Keil Corinna, Sass Benjamin, Schulze Maximilian, Köhler Siegmund, Axt-Fliedner Roland, Bedei Ivonne
Department of Obstetrics and Gynecology, University Hospital Giessen and Marburg, Campus Marburg, Marburg, Germany; Department of Neurosurgery, University Hospital of Giessen and Marburg, Campus Marburg, Marburg, Germany; Department of Neuroradiology, University Hospital Giessen and Marburg, Campus Marburg, Marburg, Germany; Center for Prenatal Medicine and Fetal Therapy, University Hospital Giessen and Marburg, Campus Giessen, Giessen, Germany.
Dtsch Arztebl Int. 2025 Jan 24;122(2):33-37. doi: 10.3238/arztebl.m2024.0239.
Open spinal dysraphism is a congenital malformation that causes major morbidity. Its consequences include sensory and motor impairment as well as bladder- and bowel dysfunction. It is often also associated with prenatal ventriculomegaly, which, in turn, necessitates postnatal treatment with a ventriculoperitoneal shunt in approximately 80% of cases. Prenatal therapy with coverage of neural tube defect can reduce the shunt rate and preserve motor function. In this review, we describe the different surgical procedures and their outcomes.
This review is based on publications that were retrieved by a selective literature search in the MEDLINE, Web of Science, EMBASE, Scopus, and Cochrane databases, employing pertinent keywords. Studies of all types (except case reports) that were published in English or German in the period 2010-2024 were included.
The randomized, controlled MOMS trial showed that intrauterine surgery for defect closure resulted in less progressive neural tissue damage than postnatal surgery and reduced the need for shunting by approximately half (40% vs. 82%). Since the publication of these results, various prenatal surgical procedures have been established, including hysterotomy-assisted, percutaneous fetoscopic, and laparotomy-assisted fetoscopic closure. The individual surgical methods yield comparable results in terms of motor function and shunt rate. A problem with these procedures is that they increase the likelihood of preterm birth, to an extent that varies from one type of procedure to another.

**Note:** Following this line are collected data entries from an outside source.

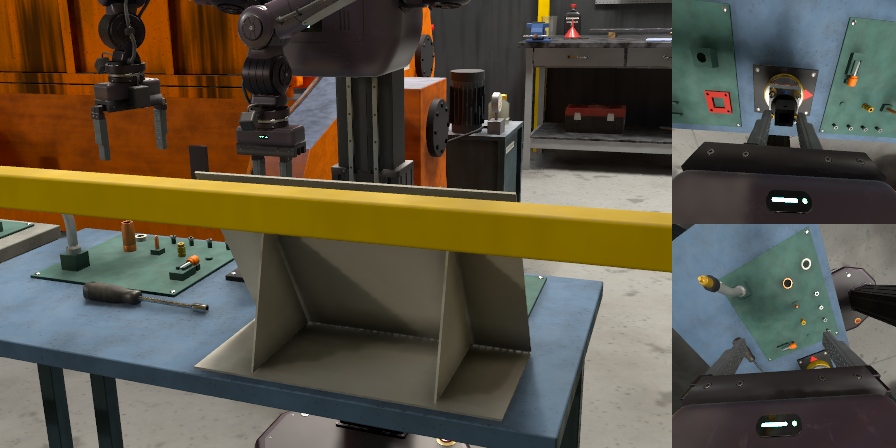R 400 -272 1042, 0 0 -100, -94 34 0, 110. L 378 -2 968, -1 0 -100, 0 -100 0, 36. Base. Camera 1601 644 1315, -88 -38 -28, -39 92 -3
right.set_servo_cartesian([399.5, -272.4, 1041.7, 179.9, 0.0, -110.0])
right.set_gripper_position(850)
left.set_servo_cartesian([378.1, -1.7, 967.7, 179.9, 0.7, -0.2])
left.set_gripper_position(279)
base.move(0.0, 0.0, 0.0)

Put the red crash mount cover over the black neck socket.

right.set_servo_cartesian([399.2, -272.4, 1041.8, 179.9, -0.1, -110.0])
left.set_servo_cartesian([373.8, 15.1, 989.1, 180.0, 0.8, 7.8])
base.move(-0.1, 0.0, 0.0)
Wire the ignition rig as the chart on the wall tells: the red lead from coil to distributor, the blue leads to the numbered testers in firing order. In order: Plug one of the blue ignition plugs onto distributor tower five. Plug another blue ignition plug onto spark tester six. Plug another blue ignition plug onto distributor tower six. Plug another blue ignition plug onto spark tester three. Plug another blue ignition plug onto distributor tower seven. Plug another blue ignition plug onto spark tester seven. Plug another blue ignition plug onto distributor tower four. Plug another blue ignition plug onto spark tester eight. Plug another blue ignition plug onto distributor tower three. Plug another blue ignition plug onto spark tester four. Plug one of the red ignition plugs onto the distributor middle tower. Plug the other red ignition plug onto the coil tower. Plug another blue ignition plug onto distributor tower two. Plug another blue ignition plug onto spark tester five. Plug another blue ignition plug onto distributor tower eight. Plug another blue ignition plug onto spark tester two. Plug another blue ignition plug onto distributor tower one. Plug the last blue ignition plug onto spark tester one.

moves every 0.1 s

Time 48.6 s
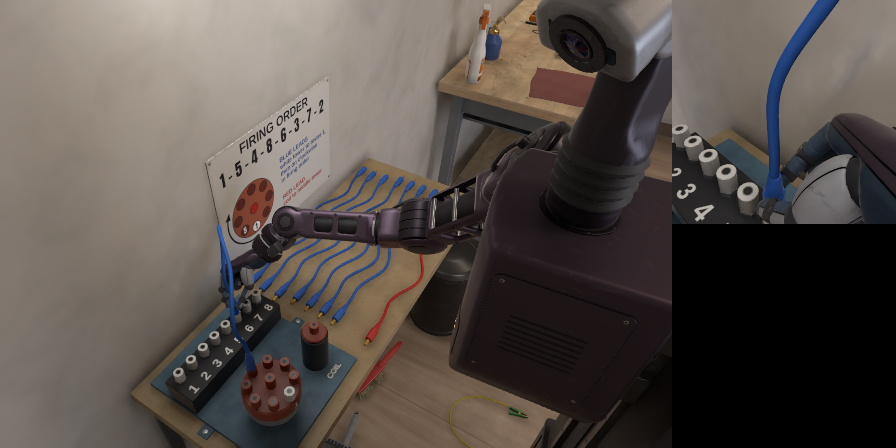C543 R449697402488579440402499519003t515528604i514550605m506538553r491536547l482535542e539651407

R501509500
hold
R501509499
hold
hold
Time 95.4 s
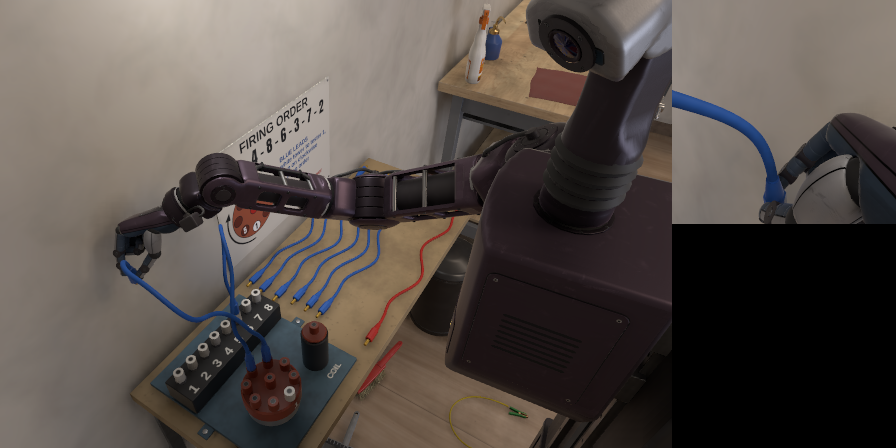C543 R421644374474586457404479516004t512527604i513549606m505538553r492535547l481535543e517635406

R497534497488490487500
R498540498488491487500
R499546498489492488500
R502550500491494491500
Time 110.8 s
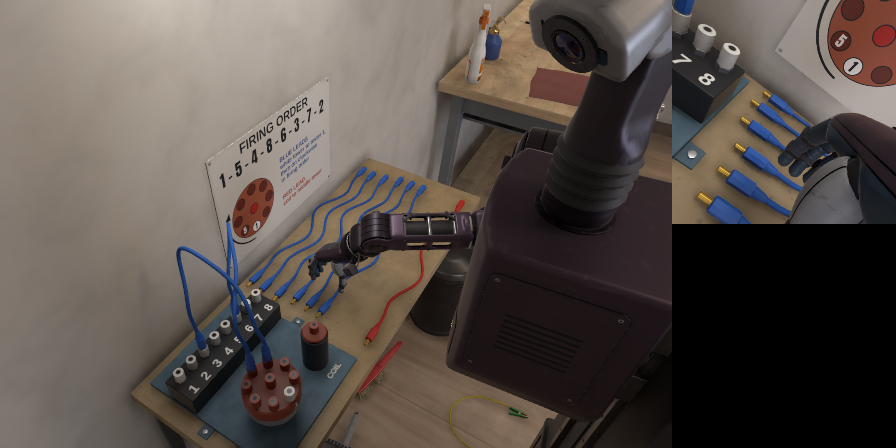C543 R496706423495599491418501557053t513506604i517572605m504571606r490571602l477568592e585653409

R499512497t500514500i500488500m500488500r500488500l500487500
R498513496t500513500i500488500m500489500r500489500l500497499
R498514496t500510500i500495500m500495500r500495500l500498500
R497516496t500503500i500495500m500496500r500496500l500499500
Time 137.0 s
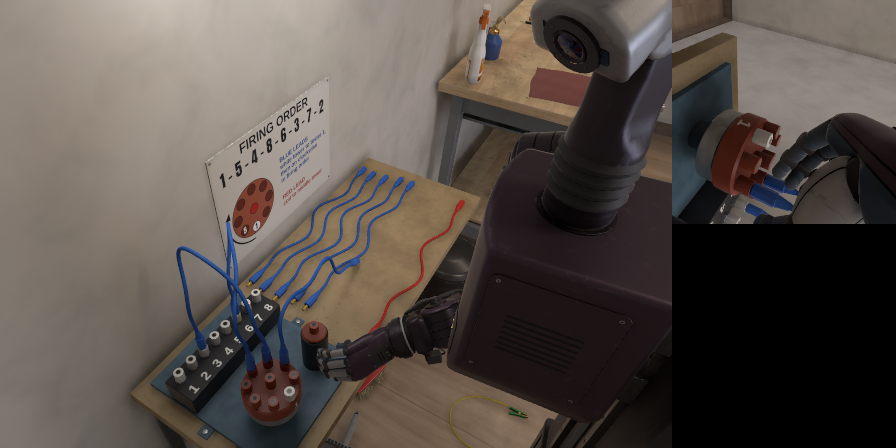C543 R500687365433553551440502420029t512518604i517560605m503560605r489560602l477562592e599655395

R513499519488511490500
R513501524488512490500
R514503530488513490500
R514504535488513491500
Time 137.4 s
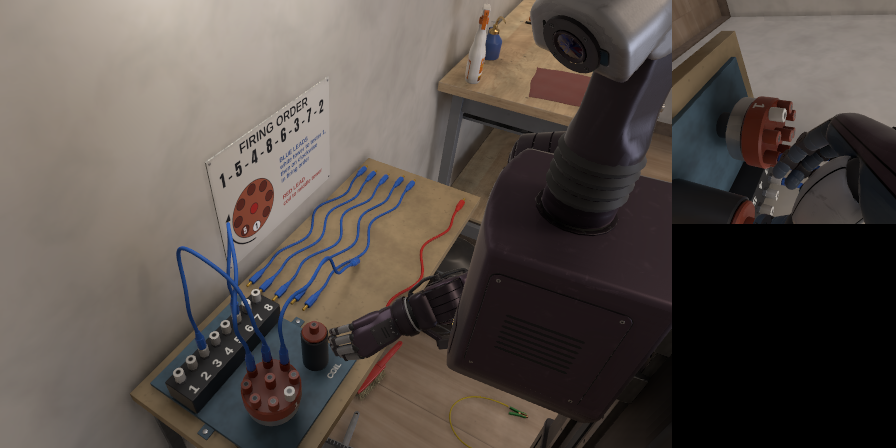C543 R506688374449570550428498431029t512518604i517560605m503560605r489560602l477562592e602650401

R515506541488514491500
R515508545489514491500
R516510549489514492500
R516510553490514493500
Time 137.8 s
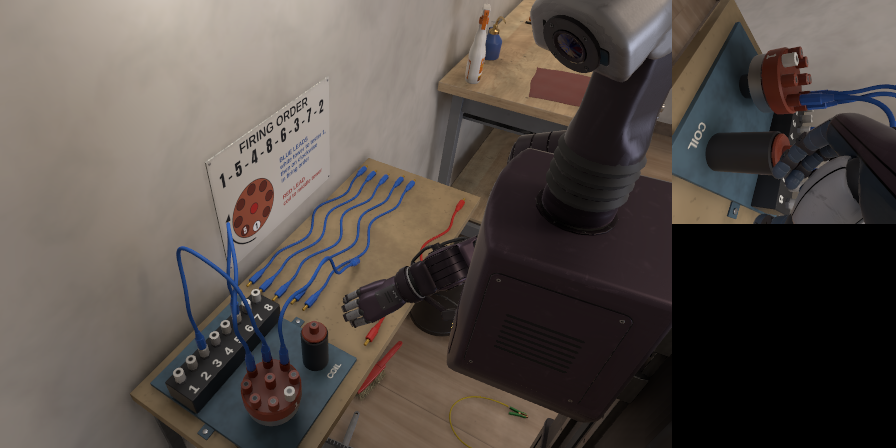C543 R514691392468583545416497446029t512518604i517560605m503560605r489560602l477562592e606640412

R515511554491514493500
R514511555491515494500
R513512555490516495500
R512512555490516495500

Prenatal surgery improves motor function and reduces the shunt rate but long-term outcomes beyond adolescence are still lacking. Transparent and interdisciplinary counseling is essential in prenatal communication to inform parents not only about the potential benefits of this treatment, but also about its limitations and risks.

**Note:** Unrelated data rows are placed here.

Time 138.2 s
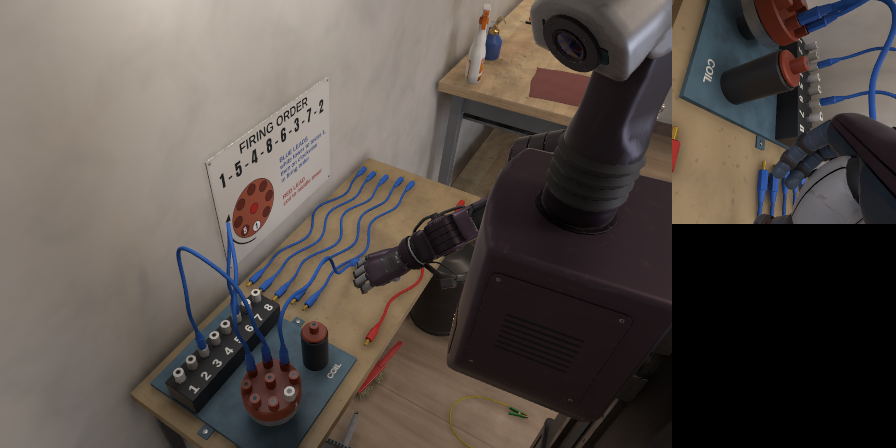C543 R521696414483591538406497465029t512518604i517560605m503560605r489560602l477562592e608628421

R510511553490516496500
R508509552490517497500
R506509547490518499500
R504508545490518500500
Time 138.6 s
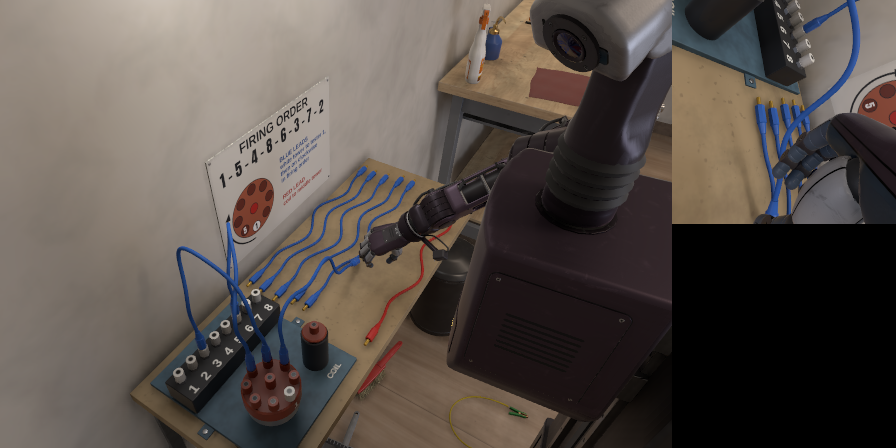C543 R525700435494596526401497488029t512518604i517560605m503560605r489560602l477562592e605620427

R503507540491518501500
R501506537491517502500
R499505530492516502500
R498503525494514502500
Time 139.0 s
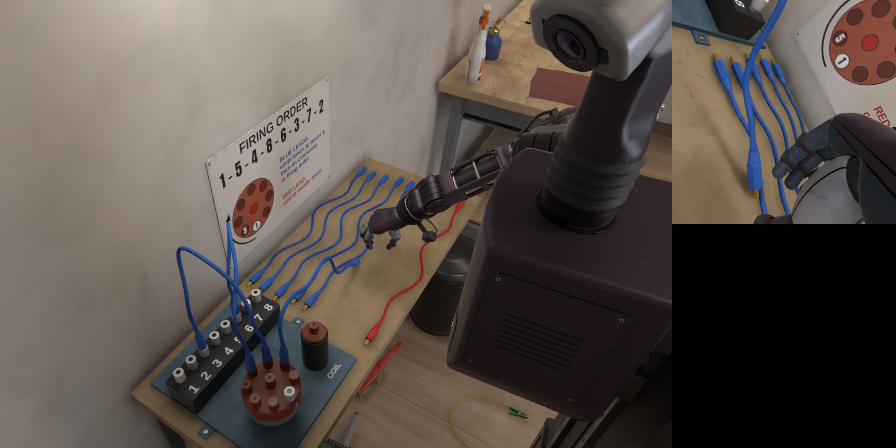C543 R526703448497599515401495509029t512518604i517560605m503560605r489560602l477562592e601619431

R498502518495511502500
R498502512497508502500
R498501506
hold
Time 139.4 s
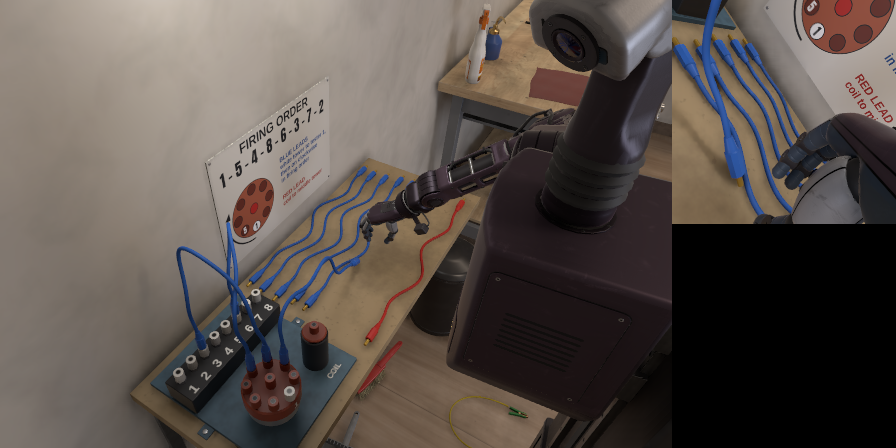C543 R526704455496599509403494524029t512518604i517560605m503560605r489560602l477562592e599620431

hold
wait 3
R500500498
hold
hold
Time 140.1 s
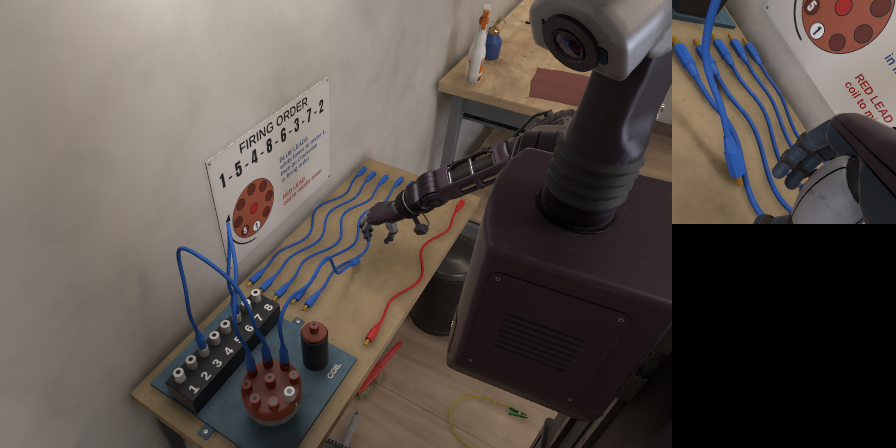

开放性脊柱裂是一种导致严重发病的先天性畸形。其后果包括感觉和运动障碍以及膀胱和肠道功能障碍。它通常还与产前脑室扩大有关,而这反过来又使得约80%的病例在出生后需要进行脑室腹腔分流术治疗。神经管缺陷覆盖的产前治疗可以降低分流率并保留运动功能。在本综述中,我们描述了不同的手术方法及其结果。
本综述基于通过在MEDLINE、科学网、EMBASE、Scopus和Cochrane数据库中进行选择性文献检索,使用相关关键词检索到的出版物。纳入了2010年至2024年期间以英文或德文发表的所有类型(病例报告除外)的研究。
随机对照的MOMS试验表明,与出生后手术相比,宫内手术闭合缺损导致的神经组织渐进性损伤更少,并且分流需求减少了约一半(40%对82%)。自这些结果发表以来,已经确立了各种产前手术方法,包括子宫切开术辅助、经皮胎儿镜和剖腹术辅助胎儿镜闭合术。就运动功能和分流率而言,个体手术方法产生的结果相当。这些手术方法的一个问题是它们增加了早产的可能性,其程度因手术类型而异。
产前手术可改善运动功能并降低分流率,但仍缺乏青春期后长期结果。在产前沟通中,透明和跨学科的咨询至关重要,不仅要告知父母这种治疗的潜在益处,还要告知其局限性和风险。